Dopo che Bucciarati e Abbacchio si erano fatti conoscere formalmente da una tavolata composta da persone che avevano aiutato i Jojo delle epoche passate – «Non sapevo esistesse più di un Jojo»; «Certamente, ma è fuor di dubbio che il migliore resti quello di casa Kujo» – e che aveva scommesso sulla buona riuscita della dichiarazione di Abbacchio – «È tutto merito mio! Dovete ringraziare me e me soltanto!» aveva esclamato il Marcantonio trionfante – si era creata questa simpatia reciproca sfociata in affetto disinteressato. Qualche tempo dopo l’arrivo in paradiso del tanto citato Jojo che faceva Kujo di cognome con al seguito la figlia più uno stand e tre avanzi di galera, avevano perduto una scommessa ed erano stati costretti a scambiarsi i vestiti per pagare il pegno, suscitando quante più reazioni disparate tra il loro cerchio di conoscenze: se avevano ottenuto l’approvazione plenaria delle ragazze lo stesso non si poteva dire per l’altro genere; «Sembri un pistacchio» era stato il giudizio meno esilarante, che era venuto, a sorpresa, da Narancia nei confronti di Bucciarati, mentre gli altri erano scoppiati a ridere o erano arrossiti come Abbacchio che, fosse cascato l’aldilà ma col cavolo che lo avrebbe ammesso, per tutto il tempo che erano rimasti nei panni dell’altro non aveva smesso di fissare il pizzo sopra i pettorali di Kakyoin guadagnandosi le prese in giro di Ermes.
A ogni modo, il fato, quel luogo ameno o, perché no, il motore immobile tanto discusso dai filosofi sui loro trattati, aveva fatto sì che quelle due anime si incontrassero, si scoprissero e intrecciassero un legame strano, anche se sicuramente meno strano di quello formatosi tra un prete e una mammana, che in quel momento, alla biblioteca, stavano discettando accanto al tavolo sul quale Bucciarati sfogliava un manuale sul simbolismo delle rose.

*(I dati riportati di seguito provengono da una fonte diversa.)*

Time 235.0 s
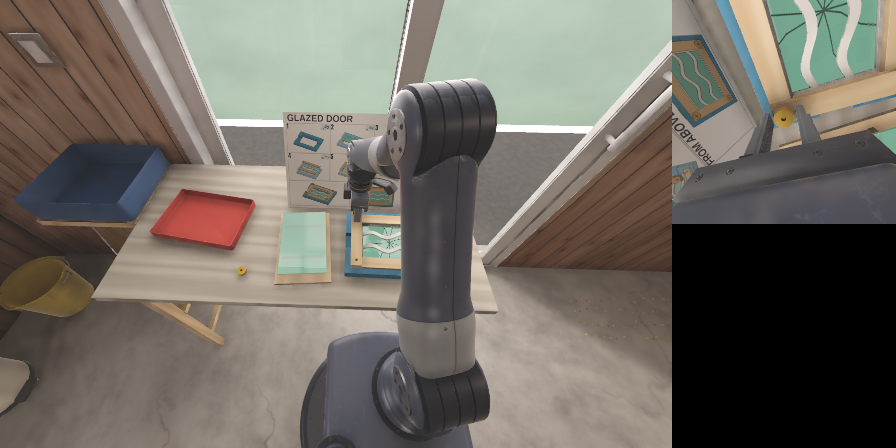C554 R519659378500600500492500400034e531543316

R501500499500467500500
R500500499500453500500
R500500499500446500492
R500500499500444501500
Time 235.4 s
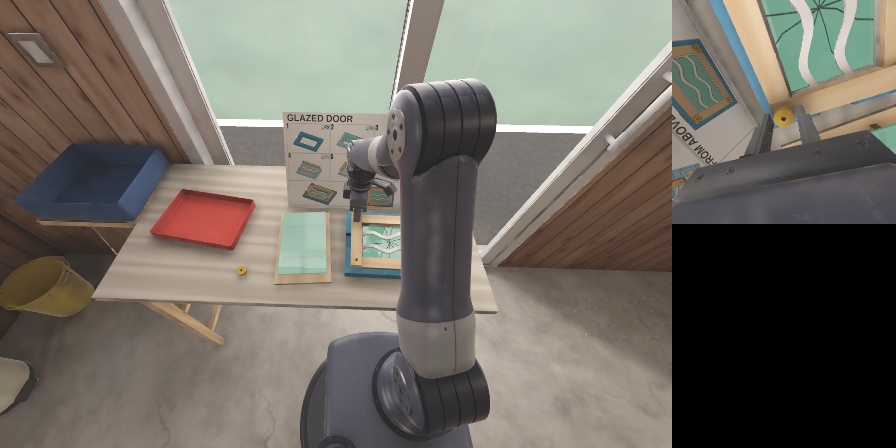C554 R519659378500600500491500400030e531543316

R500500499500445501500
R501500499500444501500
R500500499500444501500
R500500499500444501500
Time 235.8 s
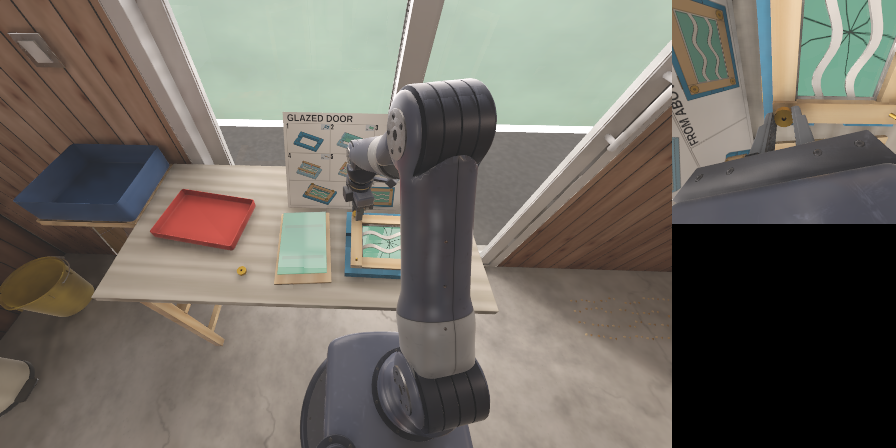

Glielo aveva dato proprio Kakyoin in persona perché, ok che il paradiso non ha un libretto di istruzioni, ma né lui né Abbacchio sapevano alcunché sul linguaggio dei fiori e quindi almeno l’ex capo della squadra guardie del corpo voleva sapere perché gli fossero capitate le rose pesca.
Mentre la mammana raccontava al prete di quella volta che aveva tirato per i piedi «Un piede soltanto aveva, povera creatura» – un neonato con un occhio solo, Bucciarati scopriva che le rose pesca indicavano gli amori segreti e le tresche.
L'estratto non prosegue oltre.